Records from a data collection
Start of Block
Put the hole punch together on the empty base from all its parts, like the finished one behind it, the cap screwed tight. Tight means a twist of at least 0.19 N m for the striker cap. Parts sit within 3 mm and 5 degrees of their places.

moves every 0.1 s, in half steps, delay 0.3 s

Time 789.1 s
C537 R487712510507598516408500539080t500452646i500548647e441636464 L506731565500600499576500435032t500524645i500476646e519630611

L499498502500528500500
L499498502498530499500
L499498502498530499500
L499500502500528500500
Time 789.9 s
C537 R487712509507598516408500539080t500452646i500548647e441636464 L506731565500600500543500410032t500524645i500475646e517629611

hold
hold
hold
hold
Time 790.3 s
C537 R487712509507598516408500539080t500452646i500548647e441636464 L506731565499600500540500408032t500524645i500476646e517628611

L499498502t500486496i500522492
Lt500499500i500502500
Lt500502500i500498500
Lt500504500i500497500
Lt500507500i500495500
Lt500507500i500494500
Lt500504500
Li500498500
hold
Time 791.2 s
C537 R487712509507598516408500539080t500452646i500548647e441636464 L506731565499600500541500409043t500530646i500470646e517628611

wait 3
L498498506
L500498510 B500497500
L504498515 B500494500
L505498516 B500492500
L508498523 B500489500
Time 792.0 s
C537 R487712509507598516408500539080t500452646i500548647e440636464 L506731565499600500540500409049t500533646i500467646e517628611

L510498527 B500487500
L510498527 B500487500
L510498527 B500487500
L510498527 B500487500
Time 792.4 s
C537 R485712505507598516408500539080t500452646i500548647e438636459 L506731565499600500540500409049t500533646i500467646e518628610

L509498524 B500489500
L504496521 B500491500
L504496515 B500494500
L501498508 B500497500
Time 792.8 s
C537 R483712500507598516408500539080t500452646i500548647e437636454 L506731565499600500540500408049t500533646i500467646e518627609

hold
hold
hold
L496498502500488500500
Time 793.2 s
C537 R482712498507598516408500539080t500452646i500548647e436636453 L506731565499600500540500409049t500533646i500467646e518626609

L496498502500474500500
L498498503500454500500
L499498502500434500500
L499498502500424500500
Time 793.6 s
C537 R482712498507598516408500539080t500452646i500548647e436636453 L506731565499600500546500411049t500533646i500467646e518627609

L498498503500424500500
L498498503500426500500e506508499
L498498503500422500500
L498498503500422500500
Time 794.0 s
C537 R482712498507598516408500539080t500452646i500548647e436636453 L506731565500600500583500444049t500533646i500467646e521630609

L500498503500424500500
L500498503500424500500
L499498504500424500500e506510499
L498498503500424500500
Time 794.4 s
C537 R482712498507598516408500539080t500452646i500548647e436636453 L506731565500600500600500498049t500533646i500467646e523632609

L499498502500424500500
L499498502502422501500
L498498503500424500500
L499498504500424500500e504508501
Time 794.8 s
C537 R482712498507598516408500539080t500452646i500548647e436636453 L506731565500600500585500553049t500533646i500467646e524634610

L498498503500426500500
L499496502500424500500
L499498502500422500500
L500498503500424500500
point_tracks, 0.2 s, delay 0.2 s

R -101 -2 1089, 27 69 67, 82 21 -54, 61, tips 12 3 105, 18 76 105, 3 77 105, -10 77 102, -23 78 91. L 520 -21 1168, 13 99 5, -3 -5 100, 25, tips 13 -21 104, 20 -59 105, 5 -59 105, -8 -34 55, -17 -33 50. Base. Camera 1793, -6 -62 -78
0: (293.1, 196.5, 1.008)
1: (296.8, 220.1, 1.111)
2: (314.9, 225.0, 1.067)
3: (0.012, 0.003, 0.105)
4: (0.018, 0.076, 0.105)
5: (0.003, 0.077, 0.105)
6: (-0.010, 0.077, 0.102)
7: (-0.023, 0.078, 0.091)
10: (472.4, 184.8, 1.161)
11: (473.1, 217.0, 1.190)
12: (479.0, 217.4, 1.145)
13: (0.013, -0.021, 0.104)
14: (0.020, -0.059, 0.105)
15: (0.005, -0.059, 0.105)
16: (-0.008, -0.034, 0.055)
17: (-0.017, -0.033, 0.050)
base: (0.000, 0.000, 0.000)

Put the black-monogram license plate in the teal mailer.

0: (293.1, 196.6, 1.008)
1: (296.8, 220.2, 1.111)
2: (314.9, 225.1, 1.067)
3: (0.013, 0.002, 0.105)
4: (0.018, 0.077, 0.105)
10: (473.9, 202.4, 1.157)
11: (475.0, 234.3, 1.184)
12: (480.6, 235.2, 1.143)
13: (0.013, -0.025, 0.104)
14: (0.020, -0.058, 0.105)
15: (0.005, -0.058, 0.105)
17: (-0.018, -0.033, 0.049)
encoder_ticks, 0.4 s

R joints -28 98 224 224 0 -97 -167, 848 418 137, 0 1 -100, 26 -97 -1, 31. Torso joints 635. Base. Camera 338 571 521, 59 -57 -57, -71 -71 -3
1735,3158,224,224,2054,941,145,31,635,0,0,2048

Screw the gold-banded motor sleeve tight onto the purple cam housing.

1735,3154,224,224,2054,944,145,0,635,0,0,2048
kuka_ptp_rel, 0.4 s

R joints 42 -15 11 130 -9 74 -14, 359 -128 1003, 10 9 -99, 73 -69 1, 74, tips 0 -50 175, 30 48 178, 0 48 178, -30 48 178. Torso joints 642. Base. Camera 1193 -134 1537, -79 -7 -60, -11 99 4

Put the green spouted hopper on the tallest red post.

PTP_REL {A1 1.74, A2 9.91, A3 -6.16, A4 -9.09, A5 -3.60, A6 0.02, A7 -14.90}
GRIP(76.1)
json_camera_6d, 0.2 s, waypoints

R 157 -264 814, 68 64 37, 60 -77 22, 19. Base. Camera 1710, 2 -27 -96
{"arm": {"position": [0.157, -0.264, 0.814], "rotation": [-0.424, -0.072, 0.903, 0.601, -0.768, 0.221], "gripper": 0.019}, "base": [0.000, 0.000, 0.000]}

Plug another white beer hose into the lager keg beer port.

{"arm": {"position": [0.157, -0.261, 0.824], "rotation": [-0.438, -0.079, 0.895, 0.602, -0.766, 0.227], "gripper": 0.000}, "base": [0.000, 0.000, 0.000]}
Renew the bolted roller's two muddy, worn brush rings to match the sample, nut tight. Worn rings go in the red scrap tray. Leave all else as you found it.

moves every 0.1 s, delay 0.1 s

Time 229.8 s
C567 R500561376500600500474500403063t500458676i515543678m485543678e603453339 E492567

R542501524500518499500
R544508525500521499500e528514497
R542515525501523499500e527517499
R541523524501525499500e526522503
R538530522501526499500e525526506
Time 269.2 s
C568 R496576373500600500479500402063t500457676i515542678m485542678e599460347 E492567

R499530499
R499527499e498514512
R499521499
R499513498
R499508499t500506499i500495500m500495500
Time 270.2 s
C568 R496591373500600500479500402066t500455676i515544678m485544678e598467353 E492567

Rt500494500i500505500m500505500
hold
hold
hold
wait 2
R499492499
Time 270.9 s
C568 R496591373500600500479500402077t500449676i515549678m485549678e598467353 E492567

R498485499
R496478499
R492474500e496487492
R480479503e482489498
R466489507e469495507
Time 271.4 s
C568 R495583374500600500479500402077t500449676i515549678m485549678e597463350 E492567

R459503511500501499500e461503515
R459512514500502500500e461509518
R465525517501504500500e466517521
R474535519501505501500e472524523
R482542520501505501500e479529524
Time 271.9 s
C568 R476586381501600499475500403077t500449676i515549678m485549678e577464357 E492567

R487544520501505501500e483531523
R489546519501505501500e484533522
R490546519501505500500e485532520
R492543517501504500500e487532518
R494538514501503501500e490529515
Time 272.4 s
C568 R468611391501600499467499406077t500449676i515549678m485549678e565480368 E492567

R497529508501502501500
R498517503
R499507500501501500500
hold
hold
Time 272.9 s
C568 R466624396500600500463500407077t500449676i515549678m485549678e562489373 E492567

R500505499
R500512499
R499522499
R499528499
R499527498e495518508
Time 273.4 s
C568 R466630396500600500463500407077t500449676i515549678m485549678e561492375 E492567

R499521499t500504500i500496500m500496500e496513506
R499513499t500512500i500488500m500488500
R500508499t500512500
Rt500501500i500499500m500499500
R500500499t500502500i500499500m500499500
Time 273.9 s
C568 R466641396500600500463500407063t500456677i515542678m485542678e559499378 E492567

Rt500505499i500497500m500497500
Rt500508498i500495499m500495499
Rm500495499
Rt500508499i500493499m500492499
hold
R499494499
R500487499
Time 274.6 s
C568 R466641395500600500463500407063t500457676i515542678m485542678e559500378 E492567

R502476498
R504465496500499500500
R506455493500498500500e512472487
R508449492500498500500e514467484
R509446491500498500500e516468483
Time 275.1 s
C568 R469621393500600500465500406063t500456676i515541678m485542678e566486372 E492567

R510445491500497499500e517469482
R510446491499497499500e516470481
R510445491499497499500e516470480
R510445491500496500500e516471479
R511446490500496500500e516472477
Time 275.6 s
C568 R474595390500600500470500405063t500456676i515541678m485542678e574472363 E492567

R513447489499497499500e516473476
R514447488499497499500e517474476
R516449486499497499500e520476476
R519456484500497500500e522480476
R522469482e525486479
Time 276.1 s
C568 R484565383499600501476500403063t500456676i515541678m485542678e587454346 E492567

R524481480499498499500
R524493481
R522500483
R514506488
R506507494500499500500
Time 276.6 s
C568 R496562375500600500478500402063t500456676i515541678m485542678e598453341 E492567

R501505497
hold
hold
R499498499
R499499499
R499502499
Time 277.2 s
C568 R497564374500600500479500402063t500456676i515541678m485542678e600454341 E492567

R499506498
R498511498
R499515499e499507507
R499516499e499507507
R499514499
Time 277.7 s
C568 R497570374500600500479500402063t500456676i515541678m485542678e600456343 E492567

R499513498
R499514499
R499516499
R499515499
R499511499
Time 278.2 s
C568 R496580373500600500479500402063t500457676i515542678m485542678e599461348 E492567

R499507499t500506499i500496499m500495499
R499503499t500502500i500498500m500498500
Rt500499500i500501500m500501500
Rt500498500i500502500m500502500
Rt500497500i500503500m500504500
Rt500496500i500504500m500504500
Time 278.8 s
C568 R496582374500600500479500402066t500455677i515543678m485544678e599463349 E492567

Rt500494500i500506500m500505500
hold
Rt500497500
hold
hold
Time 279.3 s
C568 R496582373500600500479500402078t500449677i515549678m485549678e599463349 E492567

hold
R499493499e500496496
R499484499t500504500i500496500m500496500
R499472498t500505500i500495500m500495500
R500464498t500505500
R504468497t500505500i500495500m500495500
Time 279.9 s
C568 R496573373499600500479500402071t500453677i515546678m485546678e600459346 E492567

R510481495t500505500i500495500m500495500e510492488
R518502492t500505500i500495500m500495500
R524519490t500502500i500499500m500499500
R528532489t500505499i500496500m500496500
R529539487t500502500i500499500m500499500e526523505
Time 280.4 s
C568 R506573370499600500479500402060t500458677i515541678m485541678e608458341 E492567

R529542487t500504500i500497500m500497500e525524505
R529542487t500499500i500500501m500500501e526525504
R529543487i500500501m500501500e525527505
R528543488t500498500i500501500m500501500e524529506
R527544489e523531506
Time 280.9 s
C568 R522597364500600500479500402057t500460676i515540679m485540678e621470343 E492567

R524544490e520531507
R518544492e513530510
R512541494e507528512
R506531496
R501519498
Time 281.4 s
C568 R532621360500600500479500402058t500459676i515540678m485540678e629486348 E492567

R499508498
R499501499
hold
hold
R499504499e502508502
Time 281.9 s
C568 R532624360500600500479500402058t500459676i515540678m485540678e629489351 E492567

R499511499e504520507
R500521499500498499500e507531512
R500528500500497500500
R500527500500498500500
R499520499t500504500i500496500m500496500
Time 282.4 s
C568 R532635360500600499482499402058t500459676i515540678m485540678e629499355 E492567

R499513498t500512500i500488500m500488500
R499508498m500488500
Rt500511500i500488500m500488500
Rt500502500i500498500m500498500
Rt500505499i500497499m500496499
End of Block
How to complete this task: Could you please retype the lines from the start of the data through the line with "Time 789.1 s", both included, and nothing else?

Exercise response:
Put the hole punch together on the empty base from all its parts, like the finished one behind it, the cap screwed tight. Tight means a twist of at least 0.19 N m for the striker cap. Parts sit within 3 mm and 5 degrees of their places.

moves every 0.1 s, in half steps, delay 0.3 s

Time 789.1 s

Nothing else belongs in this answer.